Daily Devotional Details

Date

If possible, so far as it depends on you, live peaceably with all. Beloved, never avenge yourselves, but leave it to the wrath of God, for it is written, “Vengeance is mine, I will repay, says the Lord.” Romans 12:18-19

What we are looking at today is critical for the peace of any person, any family, any school, any community, and any nation.

The wrath of God toward sin and sinners is clearly and widely taught in the Bible. This truth is so interwoven with our hope of peace that if we lose our grasp on one, we lose our hope of the other.

In his book The Cross of Christ, J. I. Packer defines the wrath of God as “His steady, unrelenting, unremitting, uncompromising antagonism to evil in all its forms and manifestations.” He adds in his book Knowing God that “[it is] God’s resolute action in punishing sin.”

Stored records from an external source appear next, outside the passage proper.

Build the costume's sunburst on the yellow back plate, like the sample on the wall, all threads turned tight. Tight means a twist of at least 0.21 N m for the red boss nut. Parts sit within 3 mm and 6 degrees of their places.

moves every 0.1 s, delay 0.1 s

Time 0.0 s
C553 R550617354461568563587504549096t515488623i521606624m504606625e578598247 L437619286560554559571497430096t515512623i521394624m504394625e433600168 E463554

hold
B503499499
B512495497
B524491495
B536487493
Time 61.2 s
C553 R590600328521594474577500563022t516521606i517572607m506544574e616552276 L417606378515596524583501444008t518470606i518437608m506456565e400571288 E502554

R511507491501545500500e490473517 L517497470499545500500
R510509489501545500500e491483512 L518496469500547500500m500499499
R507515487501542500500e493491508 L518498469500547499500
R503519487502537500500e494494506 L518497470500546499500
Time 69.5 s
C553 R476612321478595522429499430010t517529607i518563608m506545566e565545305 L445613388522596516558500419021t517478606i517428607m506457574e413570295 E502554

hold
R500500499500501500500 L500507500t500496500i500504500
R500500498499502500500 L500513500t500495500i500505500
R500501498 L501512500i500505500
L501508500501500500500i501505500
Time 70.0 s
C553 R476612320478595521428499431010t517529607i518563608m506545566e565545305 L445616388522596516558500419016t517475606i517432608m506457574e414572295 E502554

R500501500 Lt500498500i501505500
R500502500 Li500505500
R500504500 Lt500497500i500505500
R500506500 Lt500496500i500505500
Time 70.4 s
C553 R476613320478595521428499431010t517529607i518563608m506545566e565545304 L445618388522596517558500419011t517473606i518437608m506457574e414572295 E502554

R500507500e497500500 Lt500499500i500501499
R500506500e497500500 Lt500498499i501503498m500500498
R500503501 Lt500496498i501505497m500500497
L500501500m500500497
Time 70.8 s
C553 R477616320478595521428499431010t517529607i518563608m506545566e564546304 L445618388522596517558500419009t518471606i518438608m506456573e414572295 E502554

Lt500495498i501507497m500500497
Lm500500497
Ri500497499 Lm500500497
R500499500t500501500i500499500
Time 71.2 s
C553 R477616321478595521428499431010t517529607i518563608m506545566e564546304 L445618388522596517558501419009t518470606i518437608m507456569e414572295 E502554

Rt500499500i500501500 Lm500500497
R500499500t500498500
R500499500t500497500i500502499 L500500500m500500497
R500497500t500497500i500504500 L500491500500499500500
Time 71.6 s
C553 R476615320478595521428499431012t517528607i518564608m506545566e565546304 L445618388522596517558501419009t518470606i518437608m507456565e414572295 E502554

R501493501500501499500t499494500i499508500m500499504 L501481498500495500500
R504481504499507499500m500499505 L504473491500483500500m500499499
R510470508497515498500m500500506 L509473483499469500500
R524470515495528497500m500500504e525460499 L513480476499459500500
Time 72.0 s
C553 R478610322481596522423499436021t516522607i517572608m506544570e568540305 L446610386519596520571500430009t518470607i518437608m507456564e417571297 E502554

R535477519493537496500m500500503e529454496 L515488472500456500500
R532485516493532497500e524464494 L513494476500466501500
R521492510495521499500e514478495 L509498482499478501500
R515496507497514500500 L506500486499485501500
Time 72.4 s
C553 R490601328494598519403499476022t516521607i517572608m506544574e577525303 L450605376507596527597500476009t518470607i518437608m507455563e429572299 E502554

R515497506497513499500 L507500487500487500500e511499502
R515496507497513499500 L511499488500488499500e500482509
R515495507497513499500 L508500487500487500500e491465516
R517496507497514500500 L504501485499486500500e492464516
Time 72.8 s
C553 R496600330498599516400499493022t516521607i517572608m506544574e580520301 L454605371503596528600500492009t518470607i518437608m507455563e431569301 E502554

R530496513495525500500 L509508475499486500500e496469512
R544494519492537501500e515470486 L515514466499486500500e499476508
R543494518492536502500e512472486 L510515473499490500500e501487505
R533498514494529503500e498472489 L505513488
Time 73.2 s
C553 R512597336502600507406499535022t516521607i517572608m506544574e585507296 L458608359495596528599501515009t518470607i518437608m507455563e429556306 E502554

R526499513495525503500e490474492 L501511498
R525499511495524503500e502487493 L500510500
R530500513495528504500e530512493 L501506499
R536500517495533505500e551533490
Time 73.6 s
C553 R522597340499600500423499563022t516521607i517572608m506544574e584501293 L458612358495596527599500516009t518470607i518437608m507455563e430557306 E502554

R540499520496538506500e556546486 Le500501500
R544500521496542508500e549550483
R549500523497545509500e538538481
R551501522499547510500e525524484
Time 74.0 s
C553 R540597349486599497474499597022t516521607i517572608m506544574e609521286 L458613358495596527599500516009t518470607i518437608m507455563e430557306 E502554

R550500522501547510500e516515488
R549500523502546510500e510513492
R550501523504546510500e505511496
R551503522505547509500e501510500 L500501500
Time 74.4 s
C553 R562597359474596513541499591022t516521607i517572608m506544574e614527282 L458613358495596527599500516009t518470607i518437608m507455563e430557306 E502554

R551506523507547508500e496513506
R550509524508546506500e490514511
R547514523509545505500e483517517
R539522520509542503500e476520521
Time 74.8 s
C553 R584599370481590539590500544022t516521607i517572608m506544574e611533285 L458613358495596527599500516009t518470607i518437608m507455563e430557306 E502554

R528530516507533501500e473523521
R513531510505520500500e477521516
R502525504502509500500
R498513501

The anger of God is not like our anger. When we speak about the wrath of God, remember that it is the wrath of God, so that everything we know about God—He is just, He is love, and He is good—needs to be poured into our understanding of His wrath.

The words anger and wrath make us think about our own experience of these things. You may have suffered because of someone who is habitually angry, a person who loses his temper, sees red, flies into a rage, blows a fuse. Our anger can often be unpredictable, it can be petty, and it can be disproportionate. None of these things are true of the anger of God. God’s wrath is the just and measured response of His holiness toward evil.

Have you suffered under someone’s unpredictable, petty, or disproportionate anger? Thank God that His anger is not like that.